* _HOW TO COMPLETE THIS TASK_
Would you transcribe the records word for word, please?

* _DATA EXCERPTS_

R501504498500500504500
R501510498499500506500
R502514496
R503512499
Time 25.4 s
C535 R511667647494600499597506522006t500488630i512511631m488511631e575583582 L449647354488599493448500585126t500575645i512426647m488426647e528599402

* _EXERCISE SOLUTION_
R501504498500500504500
R501510498499500506500
R502514496
R503512499
Time 25.4 s
C535 R511667647494600499597506522006t500488630i512511631m488511631e575583582 L449647354488599493448500585126t500575645i512426647m488426647e528599402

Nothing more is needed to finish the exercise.